西哲说:事实胜于雄辩。我当初很以为然,现在才知道在我们中国,是不适用的。

去年,我在青云阁的一个铺子里买过一双鞋,今年破了,又到原铺子去照样的买一双。

一个胖伙计,拿出一双鞋来,那鞋头又尖又浅了。

我将一只旧式的和一只新式的都排在柜上,说道:

“这不一样……”

“一样,没有错。”

“这……”

“一样,您瞧!”

我于是买了尖头鞋走了。

我顺便,有一句话奉告我们中国的某爱国大家,您说,攻击本国的缺点,是拾某国人的唾余的,试在中国上,加上我们二字,看看通不通。

现在我谨敬加上了,看过了,然而通的。

您瞧![34]

“西哲”和“我们中国”云云,意味着鲁迅写作此文时也是在中西比较的文明论框架中进行思考,与《新青年》随感录并无不同。明显的差异是文章的核心内容是具有小说细节形式的日常生活叙述,并以此为胜于雄辩的“事实”。通过鲁迅的叙述,日常生活毫不起眼的、但又经常发生的细节进入了杂文文明论形式的肌理中,从而使得文章在以“我们中国的某爱国大家”为读者的同时,也面向了《晨报副刊》所关联的一般市民读者。一方面,鲁迅的主体意识借着中西比较的文明论框架而表现为知识分子意识,另一方面,则因日常生活细节的呈现而使得鲁迅的主体意识与市民建立关联,鲁迅虽然是个知识分子,但也是个日常买卖中的普通市民。如此一来,《事实胜于雄辩》的文明论形式就与市民形式缝合在一起。假使不熟悉作者鲁迅,通过该文确认作者的主体意识是很困难的。这是报刊发表对鲁迅的主体意识表达带来的一种影响,并在鲁迅此后十多年的报刊发表的文章上延续,使得就报刊语境来讨论鲁迅的杂文变成一件极为暧昧难明的工作。在很多时候,鲁迅的杂文并不能说和报刊上的其他作者的杂文有多么明显的形式区别。而大多数关于鲁迅杂文特征的认知以及鲁迅杂文与其他杂文不同的认知,都依赖鲁迅自编的杂文集子以及鲁迅自编杂文集子时的一系列自述。这些是不得不承认的客观情形,意味着分辨鲁迅杂文的形式需要更为精微的分析框架和路径。

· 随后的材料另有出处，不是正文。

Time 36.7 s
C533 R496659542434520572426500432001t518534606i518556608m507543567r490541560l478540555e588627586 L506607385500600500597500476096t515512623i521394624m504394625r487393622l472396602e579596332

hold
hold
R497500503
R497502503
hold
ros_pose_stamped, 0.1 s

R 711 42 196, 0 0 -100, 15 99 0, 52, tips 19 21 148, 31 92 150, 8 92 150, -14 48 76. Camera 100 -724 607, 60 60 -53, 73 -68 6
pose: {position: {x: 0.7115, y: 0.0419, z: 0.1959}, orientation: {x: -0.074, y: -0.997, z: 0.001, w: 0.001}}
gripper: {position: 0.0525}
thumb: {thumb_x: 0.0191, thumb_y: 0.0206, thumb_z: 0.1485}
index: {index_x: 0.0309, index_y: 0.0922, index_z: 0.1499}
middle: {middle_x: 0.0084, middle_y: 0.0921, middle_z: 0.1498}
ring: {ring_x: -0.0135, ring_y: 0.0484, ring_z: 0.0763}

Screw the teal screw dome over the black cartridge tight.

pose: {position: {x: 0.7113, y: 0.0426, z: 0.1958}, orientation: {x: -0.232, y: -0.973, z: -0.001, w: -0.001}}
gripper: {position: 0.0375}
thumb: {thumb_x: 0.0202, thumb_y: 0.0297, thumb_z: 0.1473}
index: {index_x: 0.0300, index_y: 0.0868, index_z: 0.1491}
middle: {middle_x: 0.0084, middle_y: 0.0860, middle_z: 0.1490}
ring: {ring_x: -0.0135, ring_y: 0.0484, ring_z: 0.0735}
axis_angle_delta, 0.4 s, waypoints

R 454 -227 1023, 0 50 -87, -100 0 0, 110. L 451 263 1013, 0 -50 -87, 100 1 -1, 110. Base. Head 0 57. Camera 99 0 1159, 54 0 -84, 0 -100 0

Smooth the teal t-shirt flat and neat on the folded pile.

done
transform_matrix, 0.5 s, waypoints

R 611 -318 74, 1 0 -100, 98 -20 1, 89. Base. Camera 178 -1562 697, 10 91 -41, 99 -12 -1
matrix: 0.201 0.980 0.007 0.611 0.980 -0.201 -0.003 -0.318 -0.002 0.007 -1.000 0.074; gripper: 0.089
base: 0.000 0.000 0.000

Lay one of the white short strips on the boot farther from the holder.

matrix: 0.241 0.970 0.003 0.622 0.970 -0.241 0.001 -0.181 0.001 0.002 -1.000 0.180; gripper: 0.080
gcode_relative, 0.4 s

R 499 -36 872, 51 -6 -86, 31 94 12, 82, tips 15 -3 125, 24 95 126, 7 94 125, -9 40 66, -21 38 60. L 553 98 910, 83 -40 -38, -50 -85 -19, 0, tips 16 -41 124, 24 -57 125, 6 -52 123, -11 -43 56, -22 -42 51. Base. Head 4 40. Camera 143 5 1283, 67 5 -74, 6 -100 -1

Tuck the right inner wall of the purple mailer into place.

就类似于《事实胜于雄辩》一文中流露出来的普通市民的意识来看,鲁迅放松了自己作为知识分子的紧张感,认为知识分子也就是市民的一份子。这一点在《申报·自由谈》时期的杂文写作中,表现得更为清晰,如1933 年6 月20 日的《“抄靶子”》一文,鲁迅开头也是写中国文明、二十世纪之类的文明论表达,但接着就写“假如你常在租界的路上走”,在纸面上引发与《申报》读者的直接对话,吁请普通市民的共情,并在结尾一段写道:

然而我们这些“靶子”们,自己互相推举起来的时候却还要客气些。我不是“老上海”,不知道上海滩上先前的相骂,彼此是怎样赐谥的了。但看看记载,还不过是“曲辫子”,“阿木林”。“寿头码子”虽然已经是“猪”的隐语,然而究竟还是隐语,含有宁“雅”而不“达”的高谊。若夫现在,则只要被他认为对于他不大恭顺,他便圆睁了绽着红筋的两眼,挤尖喉咙,和口角的白沫同时喷出两个字来道:猪猡![35]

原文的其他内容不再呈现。